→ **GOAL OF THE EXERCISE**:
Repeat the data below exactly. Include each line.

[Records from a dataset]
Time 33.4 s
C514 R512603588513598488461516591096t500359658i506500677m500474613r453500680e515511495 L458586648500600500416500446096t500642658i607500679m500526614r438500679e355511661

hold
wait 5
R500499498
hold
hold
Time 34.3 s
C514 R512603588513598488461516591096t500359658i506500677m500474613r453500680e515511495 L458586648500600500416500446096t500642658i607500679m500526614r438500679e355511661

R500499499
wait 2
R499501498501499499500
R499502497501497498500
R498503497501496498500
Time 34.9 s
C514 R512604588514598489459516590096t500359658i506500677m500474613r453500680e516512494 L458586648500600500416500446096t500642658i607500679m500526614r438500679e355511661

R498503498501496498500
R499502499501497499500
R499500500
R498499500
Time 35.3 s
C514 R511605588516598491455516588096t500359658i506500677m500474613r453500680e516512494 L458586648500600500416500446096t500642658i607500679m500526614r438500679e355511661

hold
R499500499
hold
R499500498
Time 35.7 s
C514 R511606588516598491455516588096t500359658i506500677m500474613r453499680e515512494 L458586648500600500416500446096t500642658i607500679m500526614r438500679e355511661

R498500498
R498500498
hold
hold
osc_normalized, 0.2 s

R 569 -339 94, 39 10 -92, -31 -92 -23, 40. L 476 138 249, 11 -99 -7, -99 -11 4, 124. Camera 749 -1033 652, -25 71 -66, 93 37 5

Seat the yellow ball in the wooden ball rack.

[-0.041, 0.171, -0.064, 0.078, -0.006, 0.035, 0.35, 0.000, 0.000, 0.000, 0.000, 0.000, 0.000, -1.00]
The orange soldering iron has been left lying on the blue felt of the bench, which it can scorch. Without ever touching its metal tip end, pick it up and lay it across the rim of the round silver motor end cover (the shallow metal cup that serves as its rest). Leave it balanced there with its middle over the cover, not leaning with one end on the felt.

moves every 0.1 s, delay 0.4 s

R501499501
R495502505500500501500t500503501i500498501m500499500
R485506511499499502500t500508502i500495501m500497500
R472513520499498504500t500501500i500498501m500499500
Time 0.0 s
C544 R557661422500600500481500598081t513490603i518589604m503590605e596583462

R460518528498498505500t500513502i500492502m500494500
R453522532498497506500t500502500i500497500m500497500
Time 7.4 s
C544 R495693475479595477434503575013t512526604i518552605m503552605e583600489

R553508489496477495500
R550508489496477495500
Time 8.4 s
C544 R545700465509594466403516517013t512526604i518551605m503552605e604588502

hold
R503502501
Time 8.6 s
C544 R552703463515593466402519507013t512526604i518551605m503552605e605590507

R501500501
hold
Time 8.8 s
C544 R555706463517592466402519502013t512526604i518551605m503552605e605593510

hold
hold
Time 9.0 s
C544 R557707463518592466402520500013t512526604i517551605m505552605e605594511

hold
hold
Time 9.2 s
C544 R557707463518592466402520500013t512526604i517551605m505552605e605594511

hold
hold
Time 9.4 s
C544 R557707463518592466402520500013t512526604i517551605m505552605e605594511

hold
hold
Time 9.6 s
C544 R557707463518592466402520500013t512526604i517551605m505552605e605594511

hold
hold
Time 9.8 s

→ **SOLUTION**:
Time 33.4 s
C514 R512603588513598488461516591096t500359658i506500677m500474613r453500680e515511495 L458586648500600500416500446096t500642658i607500679m500526614r438500679e355511661

hold
wait 5
R500499498
hold
hold
Time 34.3 s
C514 R512603588513598488461516591096t500359658i506500677m500474613r453500680e515511495 L458586648500600500416500446096t500642658i607500679m500526614r438500679e355511661

R500499499
wait 2
R499501498501499499500
R499502497501497498500
R498503497501496498500
Time 34.9 s
C514 R512604588514598489459516590096t500359658i506500677m500474613r453500680e516512494 L458586648500600500416500446096t500642658i607500679m500526614r438500679e355511661

R498503498501496498500
R499502499501497499500
R499500500
R498499500
Time 35.3 s
C514 R511605588516598491455516588096t500359658i506500677m500474613r453500680e516512494 L458586648500600500416500446096t500642658i607500679m500526614r438500679e355511661

hold
R499500499
hold
R499500498
Time 35.7 s
C514 R511606588516598491455516588096t500359658i506500677m500474613r453499680e515512494 L458586648500600500416500446096t500642658i607500679m500526614r438500679e355511661

R498500498
R498500498
hold
hold
osc_normalized, 0.2 s

R 569 -339 94, 39 10 -92, -31 -92 -23, 40. L 476 138 249, 11 -99 -7, -99 -11 4, 124. Camera 749 -1033 652, -25 71 -66, 93 37 5

Seat the yellow ball in the wooden ball rack.

[-0.041, 0.171, -0.064, 0.078, -0.006, 0.035, 0.35, 0.000, 0.000, 0.000, 0.000, 0.000, 0.000, -1.00]
The orange soldering iron has been left lying on the blue felt of the bench, which it can scorch. Without ever touching its metal tip end, pick it up and lay it across the rim of the round silver motor end cover (the shallow metal cup that serves as its rest). Leave it balanced there with its middle over the cover, not leaning with one end on the felt.

moves every 0.1 s, delay 0.4 s

R501499501
R495502505500500501500t500503501i500498501m500499500
R485506511499499502500t500508502i500495501m500497500
R472513520499498504500t500501500i500498501m500499500
Time 0.0 s
C544 R557661422500600500481500598081t513490603i518589604m503590605e596583462

R460518528498498505500t500513502i500492502m500494500
R453522532498497506500t500502500i500497500m500497500
Time 7.4 s
C544 R495693475479595477434503575013t512526604i518552605m503552605e583600489

R553508489496477495500
R550508489496477495500
Time 8.4 s
C544 R545700465509594466403516517013t512526604i518551605m503552605e604588502

hold
R503502501
Time 8.6 s
C544 R552703463515593466402519507013t512526604i518551605m503552605e605590507

R501500501
hold
Time 8.8 s
C544 R555706463517592466402519502013t512526604i518551605m503552605e605593510

hold
hold
Time 9.0 s
C544 R557707463518592466402520500013t512526604i517551605m505552605e605594511

hold
hold
Time 9.2 s
C544 R557707463518592466402520500013t512526604i517551605m505552605e605594511

hold
hold
Time 9.4 s
C544 R557707463518592466402520500013t512526604i517551605m505552605e605594511

hold
hold
Time 9.6 s
C544 R557707463518592466402520500013t512526604i517551605m505552605e605594511

hold
hold
Time 9.8 s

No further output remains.